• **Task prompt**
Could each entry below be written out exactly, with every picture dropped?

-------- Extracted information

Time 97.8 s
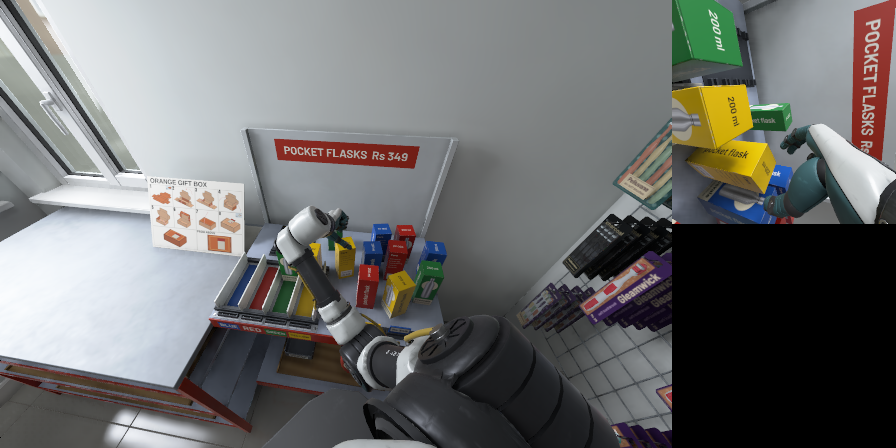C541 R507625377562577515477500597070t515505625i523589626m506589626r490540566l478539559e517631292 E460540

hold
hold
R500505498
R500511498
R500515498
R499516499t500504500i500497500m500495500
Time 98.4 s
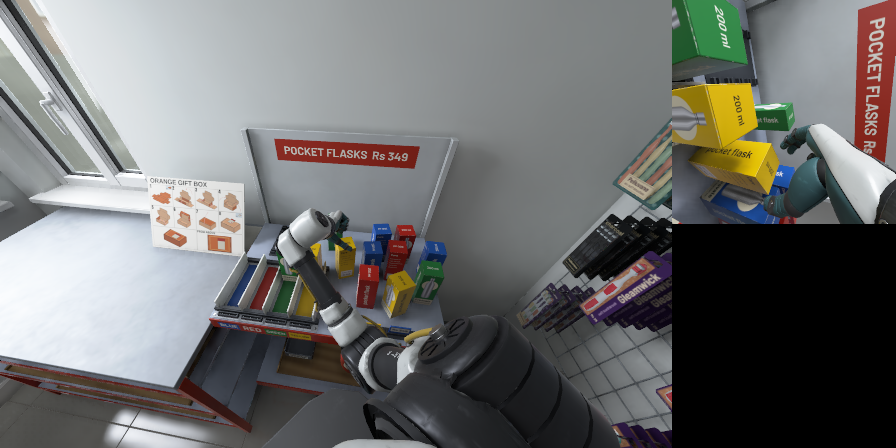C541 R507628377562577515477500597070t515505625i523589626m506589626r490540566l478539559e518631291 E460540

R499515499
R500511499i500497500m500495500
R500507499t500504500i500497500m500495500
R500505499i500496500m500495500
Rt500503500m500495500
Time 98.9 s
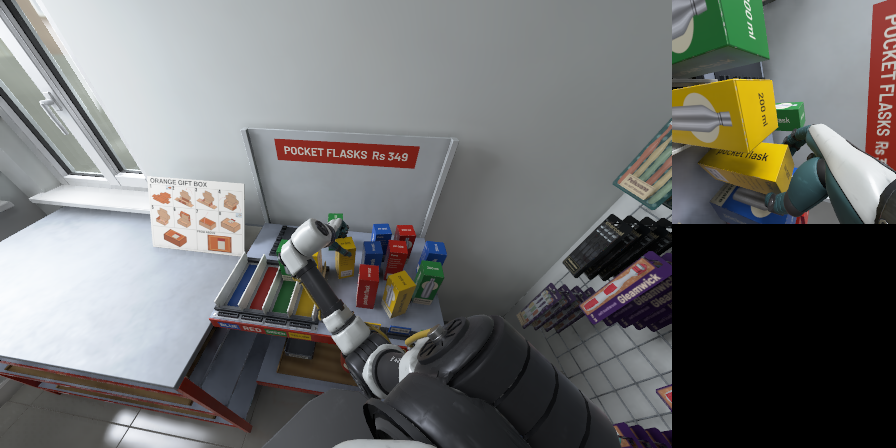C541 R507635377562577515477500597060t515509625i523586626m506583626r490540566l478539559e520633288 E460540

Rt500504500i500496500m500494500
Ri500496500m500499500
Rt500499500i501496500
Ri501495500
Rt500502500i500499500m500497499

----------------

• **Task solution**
Time 97.8 s
C541 R507625377562577515477500597070t515505625i523589626m506589626r490540566l478539559e517631292 E460540

hold
hold
R500505498
R500511498
R500515498
R499516499t500504500i500497500m500495500
Time 98.4 s
C541 R507628377562577515477500597070t515505625i523589626m506589626r490540566l478539559e518631291 E460540

R499515499
R500511499i500497500m500495500
R500507499t500504500i500497500m500495500
R500505499i500496500m500495500
Rt500503500m500495500
Time 98.9 s
C541 R507635377562577515477500597060t515509625i523586626m506583626r490540566l478539559e520633288 E460540

Rt500504500i500496500m500494500
Ri500496500m500499500
Rt500499500i501496500
Ri501495500
Rt500502500i500499500m500497499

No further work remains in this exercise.